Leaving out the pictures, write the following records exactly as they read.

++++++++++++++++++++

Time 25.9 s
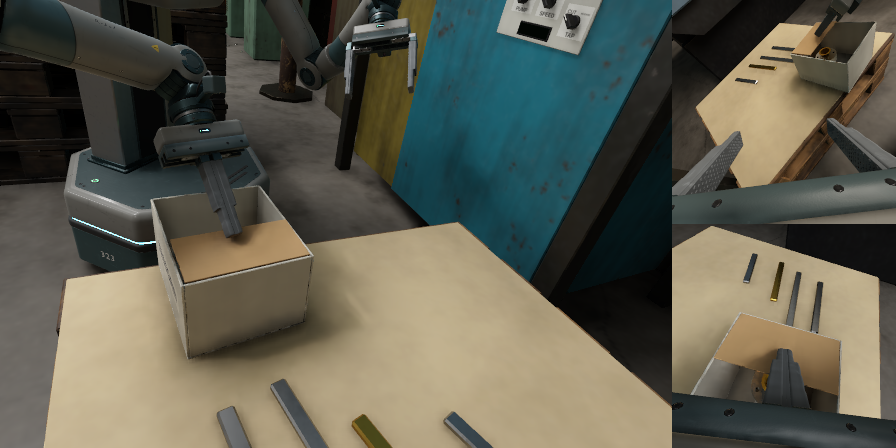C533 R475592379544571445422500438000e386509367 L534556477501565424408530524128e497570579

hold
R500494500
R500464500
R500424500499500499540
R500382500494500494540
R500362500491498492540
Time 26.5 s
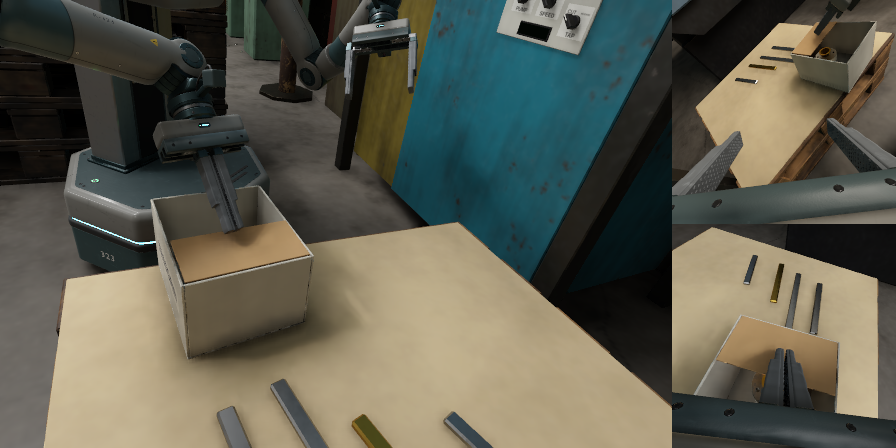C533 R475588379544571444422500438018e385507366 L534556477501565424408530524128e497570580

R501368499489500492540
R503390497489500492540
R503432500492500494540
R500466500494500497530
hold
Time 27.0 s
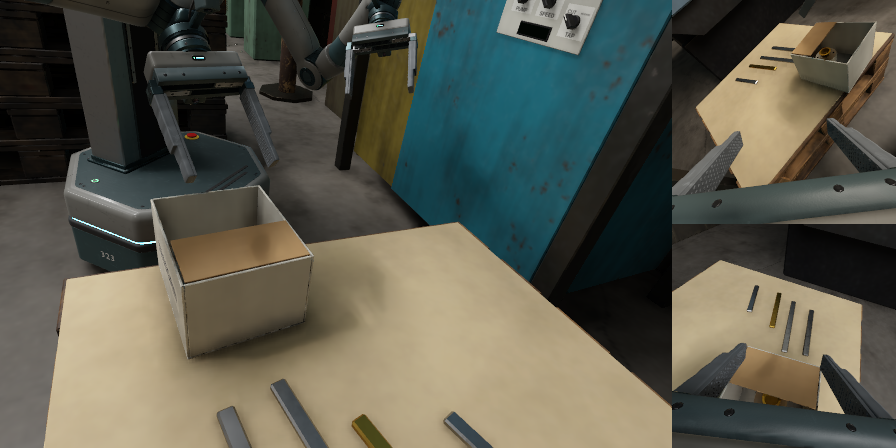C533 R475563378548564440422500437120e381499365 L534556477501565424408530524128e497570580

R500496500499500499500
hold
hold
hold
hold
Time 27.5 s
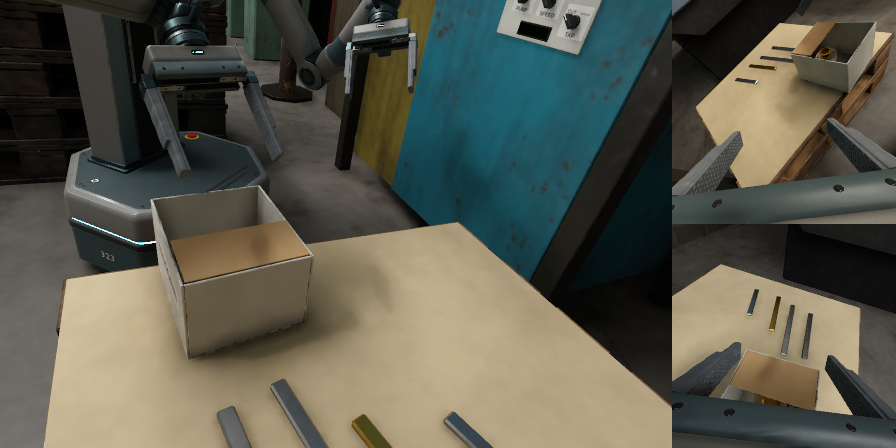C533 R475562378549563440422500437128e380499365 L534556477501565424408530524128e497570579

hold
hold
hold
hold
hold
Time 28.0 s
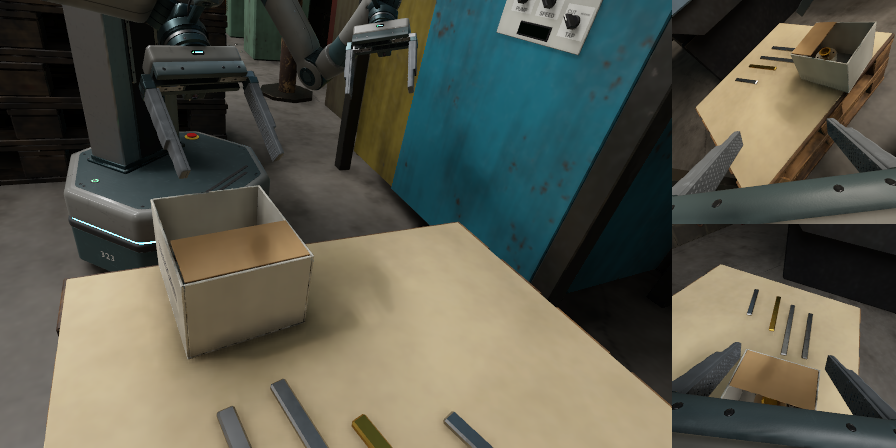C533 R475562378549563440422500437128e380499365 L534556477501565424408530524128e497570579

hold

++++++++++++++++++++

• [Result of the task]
Time 25.9 s
C533 R475592379544571445422500438000e386509367 L534556477501565424408530524128e497570579

hold
R500494500
R500464500
R500424500499500499540
R500382500494500494540
R500362500491498492540
Time 26.5 s
C533 R475588379544571444422500438018e385507366 L534556477501565424408530524128e497570580

R501368499489500492540
R503390497489500492540
R503432500492500494540
R500466500494500497530
hold
Time 27.0 s
C533 R475563378548564440422500437120e381499365 L534556477501565424408530524128e497570580

R500496500499500499500
hold
hold
hold
hold
Time 27.5 s
C533 R475562378549563440422500437128e380499365 L534556477501565424408530524128e497570579

hold
hold
hold
hold
hold
Time 28.0 s
C533 R475562378549563440422500437128e380499365 L534556477501565424408530524128e497570579

hold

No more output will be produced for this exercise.